In this podcast recorded at RSA Conference 2017, Mike Kirschner, Senior Vice President of Sales and Marketing, Advanced Threat Intelligence at InfoArmor, talks about the platforms that they’ve developed and the data sets that they have – everything from risk to network, to advanced intelligence type services. InfoArmor can offer advanced service features and service sets in order to enable clients to take advantage of true access to both the dark web, as well as extending the reach of their security teams.
Here’s a transcript of the podcast for your convenience.
My name is Mike Kirschner. I’m the Senior Vice President of Sales & Marketing for InfoArmor, for our Advanced Threat Intelligence division.
We’re talking a little bit today about our Accomplice and VigilanteATI portals in the platforms that we have developed for delivering threat intelligence to the market in general.

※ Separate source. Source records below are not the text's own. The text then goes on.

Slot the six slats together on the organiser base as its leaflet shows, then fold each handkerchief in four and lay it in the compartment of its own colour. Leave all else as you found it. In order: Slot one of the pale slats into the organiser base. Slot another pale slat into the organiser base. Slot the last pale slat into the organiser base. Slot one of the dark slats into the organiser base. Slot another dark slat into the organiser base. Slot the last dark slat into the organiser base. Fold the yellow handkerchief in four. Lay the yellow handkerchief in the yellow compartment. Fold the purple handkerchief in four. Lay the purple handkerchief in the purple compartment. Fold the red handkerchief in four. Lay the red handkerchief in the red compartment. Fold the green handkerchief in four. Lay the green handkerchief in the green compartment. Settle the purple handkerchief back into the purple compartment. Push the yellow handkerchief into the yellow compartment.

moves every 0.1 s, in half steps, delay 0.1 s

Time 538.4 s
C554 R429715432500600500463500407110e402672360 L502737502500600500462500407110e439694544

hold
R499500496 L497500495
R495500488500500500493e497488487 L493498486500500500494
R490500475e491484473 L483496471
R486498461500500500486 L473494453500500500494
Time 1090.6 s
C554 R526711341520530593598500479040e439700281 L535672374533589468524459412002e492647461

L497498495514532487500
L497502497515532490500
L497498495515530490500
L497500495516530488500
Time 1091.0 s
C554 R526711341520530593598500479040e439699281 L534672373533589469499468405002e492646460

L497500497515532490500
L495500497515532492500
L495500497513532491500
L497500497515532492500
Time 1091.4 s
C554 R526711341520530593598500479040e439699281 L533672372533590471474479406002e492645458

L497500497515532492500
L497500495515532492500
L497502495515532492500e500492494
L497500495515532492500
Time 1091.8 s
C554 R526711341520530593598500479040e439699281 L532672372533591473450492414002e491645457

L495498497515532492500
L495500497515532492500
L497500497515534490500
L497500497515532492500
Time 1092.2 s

Fundamentally, the platforms themselves have really been designed to be able to ingest both a wide array of data services or data products, as well as threat intelligence services. So the context associated with that data then becomes a very rich component, rich feature of the product itself.
InfoArmor has been around for the last ten years or so. We started as a threat intelligence provider of identity protection services, and have rapidly moved into an enterprise-based cyber intelligence posture, and have really been able then to aggregate lots of data that would be enabled to the enterprise, which we deliver through these platforms.
With the breath of breaches that we’ve seen over the last year to two years, and the escalation of breached information that we’ve seen out in the dark web, in the wild, there are a variety of use cases that make it meaningful for organizations to be able to have access to that type of data.
The information that we can deliver really spans from identification of network exposure, vulnerability exposure, through individual credentials that have been exposed, email addresses and passwords that could then unlock the kingdom for anybody to gain access to that corporation’s potential intellectual property, directories, whatever the case may be.
The passwords then, that we are providing, can come in a variety of forms, whether they’re plain text or hashed. The services that InfoArmor enables really allow a client to view that data in its raw form, as well as in a cracked form or in a form that would enable them to understand whether or not there is potential risk to the organization. As a result, then those organizations can take appropriate measures to preempt potential breaches, potential issues that may come up.
What we tend to offer, though, as really a differentiating component to the threat intelligence landscape or platforms that we’re enabling is, really, that context. So, the core differentiator for InfoArmor really is our Advanced Threat Intelligence team. We’ve got an organization of researchers and analysts that are providing operatively sourced intelligence, they are engaging in that threat actor community delivering information that is meaningful for clients from the perspective of really dark web level type sources and engagement. The content that we are enabling in this sort of environment stands both data, as well as human involvement, human intelligence, and that’s the contextual piece that we are providing, which we then wrap into this idea of threat intelligence.
The threat intelligence landscape, though, over the last several years certainly has changed dramatically. What we are really seeing is a divergence in the shape of information that’s being delivered to clients in wide volume, which we will call ‘threat information’ or ‘threat data’ versus true threat intelligence. Threat intelligence, really, is going to be consumable, actionable, information that can be leveraged by the organization in a preemptive way or in a way that’s going to be meaningful for them based on the specific threats that they are facing today.
There are so many providers as you walk the floor today that are providing data feeds ad nauseam, which many organizations simply can’t consume or take advantage of. So the idea behind what InfoArmor is delivering today, and the way that we’re making that truly threat intelligence is by wrapping this contextual human awareness around what those threats are in ways that organizations can then take advantage of that information, and deliver that in a way, again, that’s consumable and actionable by the organization.
The primary advantage that we see in this is that based on the platform that we have, it’s scalable from a very small organization to a very large organization. So we’ve got clients that are in that SMB/SME space that have tens or hundreds of employees all the way up to Fortune 500 clients that have tens of thousands of employees, and large scale operations, and enormous security teams that actually have the ability to take this data in and consume it.
InfoArmor’s primary deliverable not only is data that we will harvest both automated and through our operative team, but then enabling ourselves to really act as an extension of that security team. In the case of a small business, we can actually take on the process or the role of the security team for them, almost operating as an MSP. With a larger organization, we get very much into the spoke investigations on their behalf, assessments of data sets, evaluating different components that would be meaningful for that organizations. And in many cases, their teams just don’t either have the bandwidth to be able to do that or the skillset to be able to do that. In those types of cases or instances, that’s really where InfoArmor’s team shines in terms of its ability to deliver true intelligence in a meaningful way rather than just data.